Are you intentionally shifting the argument from stability to security? No one’s talking about which system crashes less, though I happily grant that a properly maintained Windows box is as stable as a Mac OS X box. If you in fact meant to write “security,” you’re wrong, or rather you’re using the bland statement “if you do what you’re supposed to with them” as though this means the same thing on both platforms, which it very much does not. You’d be crazy to run Windows XP without a robust anti-virus package, without regularly checking it for spyware, without at the very least getting a halfway-secure email client and browser. You can use a Mac in perfect safety without doing any of those things.


When it comes to the “vulnerability by popularity” argument, I think two people have definitively nailed it. The first is JX Bell from the recent Mad as Hell series:

The second, the indespensible John Gruber:

To be honest, I’ve tended to stay away from arguments like this lately. If someone asks what I like about using a Mac, I’ll happily tell them, but I had given up crossing swords with Windows users. Then I noticed many people in my family whose 1.5-2 year old PCs were so infested with shitware they were becoming useless. A cousin of mine was actually considering throwing away a recently-bought PC and starting fresh with a new one. It angers me that there are people out there who’ve been browbeaten by endless viruses and and spyware attacks into thinking this is the best computing experience they deserve. It isn’t.

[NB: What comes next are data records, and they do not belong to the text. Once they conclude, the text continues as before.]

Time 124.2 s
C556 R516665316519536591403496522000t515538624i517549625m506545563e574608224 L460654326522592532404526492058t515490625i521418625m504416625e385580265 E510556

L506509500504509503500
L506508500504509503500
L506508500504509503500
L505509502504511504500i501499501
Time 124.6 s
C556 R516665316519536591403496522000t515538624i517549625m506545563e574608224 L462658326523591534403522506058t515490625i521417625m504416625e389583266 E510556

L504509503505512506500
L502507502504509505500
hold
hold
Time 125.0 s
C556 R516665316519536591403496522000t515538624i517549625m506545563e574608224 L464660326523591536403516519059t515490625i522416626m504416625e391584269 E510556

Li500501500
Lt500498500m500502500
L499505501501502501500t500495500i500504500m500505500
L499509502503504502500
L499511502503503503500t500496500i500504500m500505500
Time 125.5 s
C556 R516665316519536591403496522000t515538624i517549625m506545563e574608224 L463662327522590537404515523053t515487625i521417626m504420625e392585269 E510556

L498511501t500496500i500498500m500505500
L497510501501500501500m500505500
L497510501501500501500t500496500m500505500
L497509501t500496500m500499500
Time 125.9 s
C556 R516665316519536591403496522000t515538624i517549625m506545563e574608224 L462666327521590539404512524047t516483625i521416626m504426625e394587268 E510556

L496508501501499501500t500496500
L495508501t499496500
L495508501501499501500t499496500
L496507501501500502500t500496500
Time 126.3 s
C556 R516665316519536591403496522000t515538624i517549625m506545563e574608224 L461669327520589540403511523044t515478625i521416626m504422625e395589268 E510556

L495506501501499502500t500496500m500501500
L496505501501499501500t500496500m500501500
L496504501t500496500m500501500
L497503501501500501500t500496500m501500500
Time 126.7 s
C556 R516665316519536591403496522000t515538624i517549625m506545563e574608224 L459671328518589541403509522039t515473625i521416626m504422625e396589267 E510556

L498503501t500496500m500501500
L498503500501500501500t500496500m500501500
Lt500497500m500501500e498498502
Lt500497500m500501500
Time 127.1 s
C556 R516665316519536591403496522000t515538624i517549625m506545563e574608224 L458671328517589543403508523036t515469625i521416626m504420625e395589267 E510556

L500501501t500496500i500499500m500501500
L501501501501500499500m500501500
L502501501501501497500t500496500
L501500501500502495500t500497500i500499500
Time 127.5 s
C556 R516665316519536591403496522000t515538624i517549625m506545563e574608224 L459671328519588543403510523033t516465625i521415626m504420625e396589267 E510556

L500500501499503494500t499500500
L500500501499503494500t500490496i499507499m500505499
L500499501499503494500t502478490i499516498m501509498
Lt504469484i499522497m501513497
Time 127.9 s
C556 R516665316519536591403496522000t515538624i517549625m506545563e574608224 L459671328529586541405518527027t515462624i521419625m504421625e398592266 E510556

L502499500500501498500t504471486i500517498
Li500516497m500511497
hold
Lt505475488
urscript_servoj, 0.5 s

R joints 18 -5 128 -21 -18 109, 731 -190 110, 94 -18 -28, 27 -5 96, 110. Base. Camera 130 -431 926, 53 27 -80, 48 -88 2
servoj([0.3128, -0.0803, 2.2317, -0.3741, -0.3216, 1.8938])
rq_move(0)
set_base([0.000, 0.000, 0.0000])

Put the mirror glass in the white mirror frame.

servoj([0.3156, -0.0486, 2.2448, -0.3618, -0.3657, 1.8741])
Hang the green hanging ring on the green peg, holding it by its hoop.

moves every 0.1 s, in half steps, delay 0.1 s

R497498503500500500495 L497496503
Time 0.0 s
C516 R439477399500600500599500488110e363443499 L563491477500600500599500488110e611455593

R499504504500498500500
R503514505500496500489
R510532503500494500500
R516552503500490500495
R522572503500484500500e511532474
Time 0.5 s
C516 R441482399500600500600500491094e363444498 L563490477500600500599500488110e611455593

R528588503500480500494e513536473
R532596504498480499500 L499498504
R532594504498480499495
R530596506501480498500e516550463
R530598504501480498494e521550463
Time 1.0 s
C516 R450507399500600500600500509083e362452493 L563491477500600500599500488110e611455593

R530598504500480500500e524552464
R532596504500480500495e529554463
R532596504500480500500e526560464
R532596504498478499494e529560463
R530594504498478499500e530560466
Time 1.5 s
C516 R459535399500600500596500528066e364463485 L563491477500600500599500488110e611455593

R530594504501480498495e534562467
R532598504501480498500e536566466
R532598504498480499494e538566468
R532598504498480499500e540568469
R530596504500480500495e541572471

You know, that is likely the most sane quotes I have read on this issue. I use a “PC”, not Mac (I can’t afford a MAC). But I still know that I have 3 Anti-spyware, two firewalls, and a anti-virus operating- and I am still scared of going to strange sites. I wouldn’t have half that stuff if I had a MAC, nor would I be as worried.

BUT- the ingenuity of some of the Spyware out there is amazing. I have no doubt that if it was worth it to them, there’d be significant attacks on MACs. I wouldn’t be suprised that the MAC OS would be harder to beat, and the attacks might be fewer and easier to block- but I have no doubt they’d be there. MAC users would have to have an Antivirus and a spywareblocker program, too. Maybe not to the level us Windows users have now, but they’d still have to have them.